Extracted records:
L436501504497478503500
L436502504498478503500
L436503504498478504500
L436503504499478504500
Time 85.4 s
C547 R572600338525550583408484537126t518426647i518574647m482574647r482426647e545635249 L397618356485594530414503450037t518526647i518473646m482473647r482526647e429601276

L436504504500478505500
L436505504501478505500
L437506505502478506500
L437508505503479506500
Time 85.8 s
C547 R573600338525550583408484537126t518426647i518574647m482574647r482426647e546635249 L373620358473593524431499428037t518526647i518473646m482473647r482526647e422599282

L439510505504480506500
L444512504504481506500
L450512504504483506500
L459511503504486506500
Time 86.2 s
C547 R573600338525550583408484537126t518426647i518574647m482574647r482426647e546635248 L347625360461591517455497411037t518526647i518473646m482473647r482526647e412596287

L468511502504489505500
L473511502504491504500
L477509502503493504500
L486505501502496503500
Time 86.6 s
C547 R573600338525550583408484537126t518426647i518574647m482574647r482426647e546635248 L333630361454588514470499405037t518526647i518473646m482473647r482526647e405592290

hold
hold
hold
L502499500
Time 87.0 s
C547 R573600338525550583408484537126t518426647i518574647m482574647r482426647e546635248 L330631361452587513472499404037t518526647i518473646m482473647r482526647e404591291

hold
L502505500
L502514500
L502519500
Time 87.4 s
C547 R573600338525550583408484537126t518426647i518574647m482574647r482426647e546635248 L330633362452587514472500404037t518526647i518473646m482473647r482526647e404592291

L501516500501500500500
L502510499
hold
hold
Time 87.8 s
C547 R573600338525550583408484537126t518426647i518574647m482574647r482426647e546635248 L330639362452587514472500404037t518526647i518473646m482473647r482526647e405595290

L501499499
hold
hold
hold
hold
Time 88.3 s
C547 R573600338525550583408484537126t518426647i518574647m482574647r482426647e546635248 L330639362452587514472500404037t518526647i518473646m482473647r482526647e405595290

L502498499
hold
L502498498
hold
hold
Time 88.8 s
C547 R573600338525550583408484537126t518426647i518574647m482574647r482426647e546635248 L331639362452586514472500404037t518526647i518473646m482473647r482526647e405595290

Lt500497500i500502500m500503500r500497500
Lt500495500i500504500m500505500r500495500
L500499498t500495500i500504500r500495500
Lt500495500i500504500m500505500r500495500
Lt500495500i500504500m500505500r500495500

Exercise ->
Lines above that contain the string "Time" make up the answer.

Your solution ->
Time 85.4 s
Time 85.8 s
Time 86.2 s
Time 86.6 s
Time 87.0 s
Time 87.4 s
Time 87.8 s
Time 88.3 s
Time 88.8 s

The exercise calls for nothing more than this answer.